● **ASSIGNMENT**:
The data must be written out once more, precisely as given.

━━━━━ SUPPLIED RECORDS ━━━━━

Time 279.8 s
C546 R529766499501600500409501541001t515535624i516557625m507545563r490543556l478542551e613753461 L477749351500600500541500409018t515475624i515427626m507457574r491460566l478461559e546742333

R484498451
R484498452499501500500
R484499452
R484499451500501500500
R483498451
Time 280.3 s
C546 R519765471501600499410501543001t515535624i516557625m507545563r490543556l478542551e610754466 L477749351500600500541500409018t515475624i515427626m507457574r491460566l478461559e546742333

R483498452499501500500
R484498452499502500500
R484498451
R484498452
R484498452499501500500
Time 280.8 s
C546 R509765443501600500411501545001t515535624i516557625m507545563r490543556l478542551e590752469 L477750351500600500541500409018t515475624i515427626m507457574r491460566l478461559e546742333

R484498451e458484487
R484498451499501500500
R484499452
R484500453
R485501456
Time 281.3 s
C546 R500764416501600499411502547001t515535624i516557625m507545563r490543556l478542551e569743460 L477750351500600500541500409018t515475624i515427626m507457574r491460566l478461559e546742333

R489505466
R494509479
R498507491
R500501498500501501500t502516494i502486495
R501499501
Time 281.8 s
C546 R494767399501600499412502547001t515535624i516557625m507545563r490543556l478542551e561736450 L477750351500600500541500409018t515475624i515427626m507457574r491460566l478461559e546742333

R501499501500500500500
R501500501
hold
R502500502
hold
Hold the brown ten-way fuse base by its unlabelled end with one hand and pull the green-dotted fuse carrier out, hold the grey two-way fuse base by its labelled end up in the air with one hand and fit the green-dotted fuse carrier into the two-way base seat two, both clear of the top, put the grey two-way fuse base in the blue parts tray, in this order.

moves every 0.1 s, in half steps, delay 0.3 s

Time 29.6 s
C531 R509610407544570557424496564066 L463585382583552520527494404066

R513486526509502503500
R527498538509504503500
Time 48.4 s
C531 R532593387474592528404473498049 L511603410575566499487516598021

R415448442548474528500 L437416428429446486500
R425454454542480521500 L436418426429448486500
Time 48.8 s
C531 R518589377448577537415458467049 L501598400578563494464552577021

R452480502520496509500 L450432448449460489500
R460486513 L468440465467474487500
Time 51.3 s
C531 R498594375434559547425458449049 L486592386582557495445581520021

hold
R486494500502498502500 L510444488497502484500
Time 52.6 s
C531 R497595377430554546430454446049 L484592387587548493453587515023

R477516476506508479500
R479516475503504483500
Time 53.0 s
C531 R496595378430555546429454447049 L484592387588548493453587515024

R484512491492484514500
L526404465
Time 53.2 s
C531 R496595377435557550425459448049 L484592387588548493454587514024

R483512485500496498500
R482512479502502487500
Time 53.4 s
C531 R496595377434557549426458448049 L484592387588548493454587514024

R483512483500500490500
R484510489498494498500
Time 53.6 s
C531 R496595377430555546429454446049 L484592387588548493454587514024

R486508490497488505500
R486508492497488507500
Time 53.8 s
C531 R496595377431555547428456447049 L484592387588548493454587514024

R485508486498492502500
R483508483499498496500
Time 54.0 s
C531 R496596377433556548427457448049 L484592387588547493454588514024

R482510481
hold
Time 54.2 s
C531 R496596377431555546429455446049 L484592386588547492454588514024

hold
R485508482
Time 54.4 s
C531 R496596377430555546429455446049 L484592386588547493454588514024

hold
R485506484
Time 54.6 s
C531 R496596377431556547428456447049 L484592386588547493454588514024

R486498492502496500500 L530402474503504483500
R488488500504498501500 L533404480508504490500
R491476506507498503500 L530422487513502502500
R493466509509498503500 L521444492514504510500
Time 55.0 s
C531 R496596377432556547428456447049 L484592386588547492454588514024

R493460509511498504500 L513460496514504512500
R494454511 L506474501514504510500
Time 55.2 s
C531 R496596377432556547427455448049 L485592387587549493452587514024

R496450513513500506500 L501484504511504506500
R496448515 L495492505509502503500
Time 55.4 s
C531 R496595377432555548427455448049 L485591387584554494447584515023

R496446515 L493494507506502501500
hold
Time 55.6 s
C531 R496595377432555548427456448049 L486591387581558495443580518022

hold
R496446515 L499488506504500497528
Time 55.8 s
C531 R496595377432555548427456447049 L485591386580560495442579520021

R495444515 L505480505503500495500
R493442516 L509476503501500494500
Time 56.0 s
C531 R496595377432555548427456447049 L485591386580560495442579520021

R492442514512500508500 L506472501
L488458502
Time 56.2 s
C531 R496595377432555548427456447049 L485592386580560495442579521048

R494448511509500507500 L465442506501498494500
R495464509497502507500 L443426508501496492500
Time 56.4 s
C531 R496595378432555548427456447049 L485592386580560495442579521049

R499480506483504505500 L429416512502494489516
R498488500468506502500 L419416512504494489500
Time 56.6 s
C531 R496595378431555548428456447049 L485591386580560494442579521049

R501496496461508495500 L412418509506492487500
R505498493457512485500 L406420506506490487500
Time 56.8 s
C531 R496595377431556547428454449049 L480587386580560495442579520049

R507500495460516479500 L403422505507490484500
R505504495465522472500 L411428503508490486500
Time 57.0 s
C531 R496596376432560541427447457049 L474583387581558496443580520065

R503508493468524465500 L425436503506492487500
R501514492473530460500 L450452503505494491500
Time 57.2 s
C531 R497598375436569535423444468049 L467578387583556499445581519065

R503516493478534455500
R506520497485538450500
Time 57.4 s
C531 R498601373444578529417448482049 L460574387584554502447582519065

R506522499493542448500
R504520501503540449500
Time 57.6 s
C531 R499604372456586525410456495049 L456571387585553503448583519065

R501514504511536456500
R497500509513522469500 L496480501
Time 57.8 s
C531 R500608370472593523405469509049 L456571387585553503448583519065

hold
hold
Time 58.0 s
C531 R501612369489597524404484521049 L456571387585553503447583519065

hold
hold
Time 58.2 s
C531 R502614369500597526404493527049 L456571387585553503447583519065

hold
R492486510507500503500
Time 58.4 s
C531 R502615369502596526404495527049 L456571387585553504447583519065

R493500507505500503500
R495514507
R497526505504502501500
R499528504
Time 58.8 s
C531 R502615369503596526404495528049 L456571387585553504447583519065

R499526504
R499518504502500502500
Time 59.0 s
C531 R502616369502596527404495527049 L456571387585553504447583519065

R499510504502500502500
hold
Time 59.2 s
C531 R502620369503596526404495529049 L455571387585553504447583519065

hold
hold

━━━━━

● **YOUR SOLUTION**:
Time 279.8 s
C546 R529766499501600500409501541001t515535624i516557625m507545563r490543556l478542551e613753461 L477749351500600500541500409018t515475624i515427626m507457574r491460566l478461559e546742333

R484498451
R484498452499501500500
R484499452
R484499451500501500500
R483498451
Time 280.3 s
C546 R519765471501600499410501543001t515535624i516557625m507545563r490543556l478542551e610754466 L477749351500600500541500409018t515475624i515427626m507457574r491460566l478461559e546742333

R483498452499501500500
R484498452499502500500
R484498451
R484498452
R484498452499501500500
Time 280.8 s
C546 R509765443501600500411501545001t515535624i516557625m507545563r490543556l478542551e590752469 L477750351500600500541500409018t515475624i515427626m507457574r491460566l478461559e546742333

R484498451e458484487
R484498451499501500500
R484499452
R484500453
R485501456
Time 281.3 s
C546 R500764416501600499411502547001t515535624i516557625m507545563r490543556l478542551e569743460 L477750351500600500541500409018t515475624i515427626m507457574r491460566l478461559e546742333

R489505466
R494509479
R498507491
R500501498500501501500t502516494i502486495
R501499501
Time 281.8 s
C546 R494767399501600499412502547001t515535624i516557625m507545563r490543556l478542551e561736450 L477750351500600500541500409018t515475624i515427626m507457574r491460566l478461559e546742333

R501499501500500500500
R501500501
hold
R502500502
hold
Hold the brown ten-way fuse base by its unlabelled end with one hand and pull the green-dotted fuse carrier out, hold the grey two-way fuse base by its labelled end up in the air with one hand and fit the green-dotted fuse carrier into the two-way base seat two, both clear of the top, put the grey two-way fuse base in the blue parts tray, in this order.

moves every 0.1 s, in half steps, delay 0.3 s

Time 29.6 s
C531 R509610407544570557424496564066 L463585382583552520527494404066

R513486526509502503500
R527498538509504503500
Time 48.4 s
C531 R532593387474592528404473498049 L511603410575566499487516598021

R415448442548474528500 L437416428429446486500
R425454454542480521500 L436418426429448486500
Time 48.8 s
C531 R518589377448577537415458467049 L501598400578563494464552577021

R452480502520496509500 L450432448449460489500
R460486513 L468440465467474487500
Time 51.3 s
C531 R498594375434559547425458449049 L486592386582557495445581520021

hold
R486494500502498502500 L510444488497502484500
Time 52.6 s
C531 R497595377430554546430454446049 L484592387587548493453587515023

R477516476506508479500
R479516475503504483500
Time 53.0 s
C531 R496595378430555546429454447049 L484592387588548493453587515024

R484512491492484514500
L526404465
Time 53.2 s
C531 R496595377435557550425459448049 L484592387588548493454587514024

R483512485500496498500
R482512479502502487500
Time 53.4 s
C531 R496595377434557549426458448049 L484592387588548493454587514024

R483512483500500490500
R484510489498494498500
Time 53.6 s
C531 R496595377430555546429454446049 L484592387588548493454587514024

R486508490497488505500
R486508492497488507500
Time 53.8 s
C531 R496595377431555547428456447049 L484592387588548493454587514024

R485508486498492502500
R483508483499498496500
Time 54.0 s
C531 R496596377433556548427457448049 L484592387588547493454588514024

R482510481
hold
Time 54.2 s
C531 R496596377431555546429455446049 L484592386588547492454588514024

hold
R485508482
Time 54.4 s
C531 R496596377430555546429455446049 L484592386588547493454588514024

hold
R485506484
Time 54.6 s
C531 R496596377431556547428456447049 L484592386588547493454588514024

R486498492502496500500 L530402474503504483500
R488488500504498501500 L533404480508504490500
R491476506507498503500 L530422487513502502500
R493466509509498503500 L521444492514504510500
Time 55.0 s
C531 R496596377432556547428456447049 L484592386588547492454588514024

R493460509511498504500 L513460496514504512500
R494454511 L506474501514504510500
Time 55.2 s
C531 R496596377432556547427455448049 L485592387587549493452587514024

R496450513513500506500 L501484504511504506500
R496448515 L495492505509502503500
Time 55.4 s
C531 R496595377432555548427455448049 L485591387584554494447584515023

R496446515 L493494507506502501500
hold
Time 55.6 s
C531 R496595377432555548427456448049 L486591387581558495443580518022

hold
R496446515 L499488506504500497528
Time 55.8 s
C531 R496595377432555548427456447049 L485591386580560495442579520021

R495444515 L505480505503500495500
R493442516 L509476503501500494500
Time 56.0 s
C531 R496595377432555548427456447049 L485591386580560495442579520021

R492442514512500508500 L506472501
L488458502
Time 56.2 s
C531 R496595377432555548427456447049 L485592386580560495442579521048

R494448511509500507500 L465442506501498494500
R495464509497502507500 L443426508501496492500
Time 56.4 s
C531 R496595378432555548427456447049 L485592386580560495442579521049

R499480506483504505500 L429416512502494489516
R498488500468506502500 L419416512504494489500
Time 56.6 s
C531 R496595378431555548428456447049 L485591386580560494442579521049

R501496496461508495500 L412418509506492487500
R505498493457512485500 L406420506506490487500
Time 56.8 s
C531 R496595377431556547428454449049 L480587386580560495442579520049

R507500495460516479500 L403422505507490484500
R505504495465522472500 L411428503508490486500
Time 57.0 s
C531 R496596376432560541427447457049 L474583387581558496443580520065

R503508493468524465500 L425436503506492487500
R501514492473530460500 L450452503505494491500
Time 57.2 s
C531 R497598375436569535423444468049 L467578387583556499445581519065

R503516493478534455500
R506520497485538450500
Time 57.4 s
C531 R498601373444578529417448482049 L460574387584554502447582519065

R506522499493542448500
R504520501503540449500
Time 57.6 s
C531 R499604372456586525410456495049 L456571387585553503448583519065

R501514504511536456500
R497500509513522469500 L496480501
Time 57.8 s
C531 R500608370472593523405469509049 L456571387585553503448583519065

hold
hold
Time 58.0 s
C531 R501612369489597524404484521049 L456571387585553503447583519065

hold
hold
Time 58.2 s
C531 R502614369500597526404493527049 L456571387585553503447583519065

hold
R492486510507500503500
Time 58.4 s
C531 R502615369502596526404495527049 L456571387585553504447583519065

R493500507505500503500
R495514507
R497526505504502501500
R499528504
Time 58.8 s
C531 R502615369503596526404495528049 L456571387585553504447583519065

R499526504
R499518504502500502500
Time 59.0 s
C531 R502616369502596527404495527049 L456571387585553504447583519065

R499510504502500502500
hold
Time 59.2 s
C531 R502620369503596526404495529049 L455571387585553504447583519065

hold
hold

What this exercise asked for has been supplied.